The chemical design space of HaPs is very much combinatorial and raises challenges for experimentalists to perform effective screening. First principles-based density functional theory (DFT) simulations have been systematically performed to study the optoelectronic properties of HaPs as a function of structure, composition, and defects. The expense of standard DFT computations is reasonable when searching for new promising candidates in such a boundless space. Recently, DFT simulations have been reliably used for modeling structure, heat of formation or decomposition, band gaps, optical absorption spectra, and defect formation energies of a variety of HaPs.2,16 High-throughput DFT (HT-DFT) computations provide the most effective way to screen across a large space of hybrid and inorganic ABX3 halide perovskites. An examination of the HaP-related computational literature reveals that there have been numerous medium (∼102 data points) to large (∼103 or more data points) DFT datasets reported for HaPs, which have been successfully used to screen promising materials with desired stability and formability as well as PV-suitable band gaps, among other properties.12,17–19
A clear limitation of HT-DFT-driven screening is the computational expense of applying a suitably advanced level of theory across a large number of materials. This problem is typically addressed by coupling DFT computations with state-of-the-art machine learning (ML) or artificial intelligence (AI) techniques. Within the area of perovskites, there are many examples in the literature where DFT datasets and suitable atomic/structural/compositional descriptors have been used to train a variety of ML-based predictive and classification models, leading to accelerated prediction of lattice constants, formation energies, band gaps, and other important properties.18,20,21 Such DFT-ML models, once rigorously trained and tested, are deployed for high-throughput screening across massive datasets of unknown perovskites. We recently published a thorough overview of many such efforts applying DFT and/or ML towards halide perovskite discovery.22
In this work, we report a large HT-DFT dataset of 495 chemically distinct, pseudo-cubic, halide perovskite alloys. This dataset builds upon the 229 compounds reported in prior work by Mannodi-Kanakkithodi and Chan,16 adding more types of mixing, better property estimates, and detailed analysis of trends and correlations. The relatively large size of this dataset is intended to provide an initial sampling suitable for a guided search within the HaP alloy space. In this dataset, all perovskite structures are cubic or pseudo-cubic, and the focus is more on investigating the dependence of computed properties on composition, and specifically the type of alloying.

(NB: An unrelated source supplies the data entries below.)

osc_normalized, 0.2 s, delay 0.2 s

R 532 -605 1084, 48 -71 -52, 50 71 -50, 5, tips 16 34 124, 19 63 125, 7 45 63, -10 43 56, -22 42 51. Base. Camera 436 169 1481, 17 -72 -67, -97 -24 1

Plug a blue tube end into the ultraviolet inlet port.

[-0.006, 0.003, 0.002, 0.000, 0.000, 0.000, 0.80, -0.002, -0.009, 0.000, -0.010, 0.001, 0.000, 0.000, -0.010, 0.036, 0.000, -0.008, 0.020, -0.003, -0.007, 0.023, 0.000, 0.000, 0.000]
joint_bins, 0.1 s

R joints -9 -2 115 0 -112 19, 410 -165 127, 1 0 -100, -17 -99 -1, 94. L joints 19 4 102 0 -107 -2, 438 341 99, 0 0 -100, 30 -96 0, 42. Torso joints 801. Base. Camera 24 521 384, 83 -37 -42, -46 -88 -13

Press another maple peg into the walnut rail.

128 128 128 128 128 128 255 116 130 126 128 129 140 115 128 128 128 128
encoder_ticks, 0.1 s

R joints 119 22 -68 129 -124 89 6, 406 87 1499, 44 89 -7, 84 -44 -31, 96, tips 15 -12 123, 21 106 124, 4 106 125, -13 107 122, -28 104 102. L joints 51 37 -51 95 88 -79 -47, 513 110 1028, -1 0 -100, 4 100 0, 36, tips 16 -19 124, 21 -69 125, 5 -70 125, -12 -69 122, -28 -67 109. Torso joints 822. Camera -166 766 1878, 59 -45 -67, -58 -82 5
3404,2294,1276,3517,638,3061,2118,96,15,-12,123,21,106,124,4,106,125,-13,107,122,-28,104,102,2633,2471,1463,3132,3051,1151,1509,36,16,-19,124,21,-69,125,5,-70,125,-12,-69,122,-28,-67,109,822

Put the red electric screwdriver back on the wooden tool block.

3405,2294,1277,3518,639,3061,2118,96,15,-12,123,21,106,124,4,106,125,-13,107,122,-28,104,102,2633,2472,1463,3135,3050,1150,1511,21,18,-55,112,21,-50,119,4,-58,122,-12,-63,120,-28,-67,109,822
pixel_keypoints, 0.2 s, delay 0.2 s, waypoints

Based on the generated perovskite structures, we perform GGA-PBE calculations and report the computed decomposition energy, band gap, and theoretical PV efficiency. In addition, around 250 to 300 calculations are performed using the HSE06 functional (henceforth referred to as HSE), in three different versions: using full geometry optimization, with and without spin–orbit coupling (SOC), and static calculations on GGA-optimized structures with SOC. The same properties are computed from all three types of HSE computations, which enables the comparison of PBE and multiple HSE estimates with experiments, as well as an understanding of the importance of SOC for certain compositions. Pearson correlation analysis is performed to study the contribution of specific A/B/X species and their known elemental/molecular properties on the DFT computed properties, leading to some useful design rules. We further combine DFT-computed properties with perovskite stability factors such as the octahedral and tolerance factors and determine a deviation from cubicity for all optimized structures, to obtain a list of promising candidates for solar absorption and related optoelectronic applications. We emphasize that this chemically diverse, multi-objective, multi-fidelity dataset of HaP alloys will serve many ML endeavors in the future for prediction and inverse design, be used as the foundation for extended datasets of non-cubic structures and new chemistries, and drive the experimental discovery of novel HaP compositions with targeted properties.
The pure (non-alloyed) possibilities are exhaustively sampled using 5 × 6 × 3 = 90 compounds. Starting from these pure perovskite structures, we perform systematic mixing at the A, B, and X sites. For simulating perovskite alloys, the special quasi-random structures (SQS) method23 is applied to build periodic structures that make the first nearest-neighbor shells as similar to the target random alloy as possible. The SQS can be considered the best possible periodic supercell representing a given mixed-composition perovskite. The distribution of different types of mixing across our dataset is shown in Fig. 1(b). For simplicity, only one type of mixing at a time is considered in this study; that is, mixing is not performed at multiple (A/B/X) sites simultaneously. In total, we performed GGA-PBE computations on 90 pure, 126 A-site mixed, 151 B-site mixed, and 127 X-site mixed HaPs.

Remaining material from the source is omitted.